# Exterior (topology)

In topology, the exterior of a subset $S$ of a topological space $X$ is the union of all open sets of $X$ which are disjoint from $S.$ It is itself an open set and is disjoint from $S.$ The exterior of $S$ in $X$ is often denoted by $\operatorname {ext} _{X}S$ or, if $X$ is clear from context, then possibly also by $\operatorname {ext} S$ or $S^{\operatorname {e} }.$ ## Equivalent definitions

The exterior is equal to $X\setminus \operatorname {cl} _{X}S,$  the complement of the (topological) closure of $S$  and to the (topological) interior of the complement of $S$  in $X.$

## Properties

The topological exterior of a subset $S\subseteq X$  always satisfies:

$\operatorname {ext} _{X}S=\operatorname {int} _{X}(X\setminus S)$

and as a consequence, many properties of $\operatorname {ext} _{X}S$  can be readily deduced directly from those of the interior $\operatorname {int} _{X}S$  and elementary set identities.
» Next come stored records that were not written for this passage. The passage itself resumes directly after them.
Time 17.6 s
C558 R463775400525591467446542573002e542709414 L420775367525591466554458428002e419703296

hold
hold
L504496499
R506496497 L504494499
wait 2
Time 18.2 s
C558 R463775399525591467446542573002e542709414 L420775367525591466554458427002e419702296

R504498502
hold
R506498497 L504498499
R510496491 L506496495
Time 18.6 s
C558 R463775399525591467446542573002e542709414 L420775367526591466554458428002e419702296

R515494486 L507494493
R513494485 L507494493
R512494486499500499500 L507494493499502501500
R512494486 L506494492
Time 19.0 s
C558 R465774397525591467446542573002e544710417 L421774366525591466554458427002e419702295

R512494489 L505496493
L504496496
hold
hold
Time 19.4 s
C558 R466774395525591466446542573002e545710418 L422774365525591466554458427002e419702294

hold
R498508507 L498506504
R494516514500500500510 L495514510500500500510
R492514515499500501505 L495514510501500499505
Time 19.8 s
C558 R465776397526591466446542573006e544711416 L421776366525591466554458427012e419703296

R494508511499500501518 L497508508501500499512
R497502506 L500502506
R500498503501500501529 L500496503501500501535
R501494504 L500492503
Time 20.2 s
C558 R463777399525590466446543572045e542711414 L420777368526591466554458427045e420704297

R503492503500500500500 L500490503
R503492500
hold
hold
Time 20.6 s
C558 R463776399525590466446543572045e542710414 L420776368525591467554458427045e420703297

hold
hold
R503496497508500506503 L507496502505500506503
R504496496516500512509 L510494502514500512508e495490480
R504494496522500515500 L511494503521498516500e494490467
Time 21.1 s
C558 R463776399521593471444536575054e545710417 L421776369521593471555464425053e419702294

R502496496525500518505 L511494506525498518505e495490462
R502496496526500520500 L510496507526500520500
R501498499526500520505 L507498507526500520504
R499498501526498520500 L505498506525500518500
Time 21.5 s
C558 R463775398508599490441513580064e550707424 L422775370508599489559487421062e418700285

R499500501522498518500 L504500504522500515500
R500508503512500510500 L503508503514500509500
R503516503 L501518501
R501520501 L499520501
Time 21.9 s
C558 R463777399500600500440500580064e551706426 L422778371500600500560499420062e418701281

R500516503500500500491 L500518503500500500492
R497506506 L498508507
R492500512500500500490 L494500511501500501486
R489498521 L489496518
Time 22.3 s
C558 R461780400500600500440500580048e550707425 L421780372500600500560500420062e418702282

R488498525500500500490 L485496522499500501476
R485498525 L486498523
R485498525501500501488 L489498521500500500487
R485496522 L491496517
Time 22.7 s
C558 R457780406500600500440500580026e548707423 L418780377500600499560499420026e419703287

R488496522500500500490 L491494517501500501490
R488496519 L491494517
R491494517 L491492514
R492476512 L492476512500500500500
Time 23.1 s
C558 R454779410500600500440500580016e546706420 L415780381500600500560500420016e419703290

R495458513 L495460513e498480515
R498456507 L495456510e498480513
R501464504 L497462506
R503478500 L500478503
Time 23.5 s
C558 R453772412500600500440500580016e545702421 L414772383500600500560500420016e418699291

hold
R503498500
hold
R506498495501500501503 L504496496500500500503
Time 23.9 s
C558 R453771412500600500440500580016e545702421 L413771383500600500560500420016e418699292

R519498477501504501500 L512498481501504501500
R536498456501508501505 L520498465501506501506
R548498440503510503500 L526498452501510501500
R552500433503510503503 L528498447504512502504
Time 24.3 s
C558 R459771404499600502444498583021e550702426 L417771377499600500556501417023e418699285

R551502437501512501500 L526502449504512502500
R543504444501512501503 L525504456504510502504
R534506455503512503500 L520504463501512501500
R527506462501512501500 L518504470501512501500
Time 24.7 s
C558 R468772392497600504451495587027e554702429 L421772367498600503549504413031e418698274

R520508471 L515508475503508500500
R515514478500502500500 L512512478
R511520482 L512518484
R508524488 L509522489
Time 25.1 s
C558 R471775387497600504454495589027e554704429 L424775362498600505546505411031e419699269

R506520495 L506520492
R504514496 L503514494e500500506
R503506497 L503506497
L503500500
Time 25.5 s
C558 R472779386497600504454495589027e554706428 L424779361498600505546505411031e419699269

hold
Such properties include the following:

• $\operatorname {ext} _{X}S$  is an open subset of $X$  that is disjoint from $S.$
• If $S\subseteq T$  then $\operatorname {ext} _{X}T\subseteq \operatorname {ext} _{X}S.$
• $\operatorname {ext} _{X}S$  is equal to the union of all open subsets of $X$  that are disjoint from $S.$
• $\operatorname {ext} _{X}S$  is equal to the largest open subset of $X$  that is disjoint from $S.$

Unlike the interior operator, $\operatorname {ext} _{X}$  is not idempotent, although it does have the following property:

• $\operatorname {int} _{X}S\subseteq \operatorname {ext} _{X}\left(\operatorname {ext} _{X}S\right).$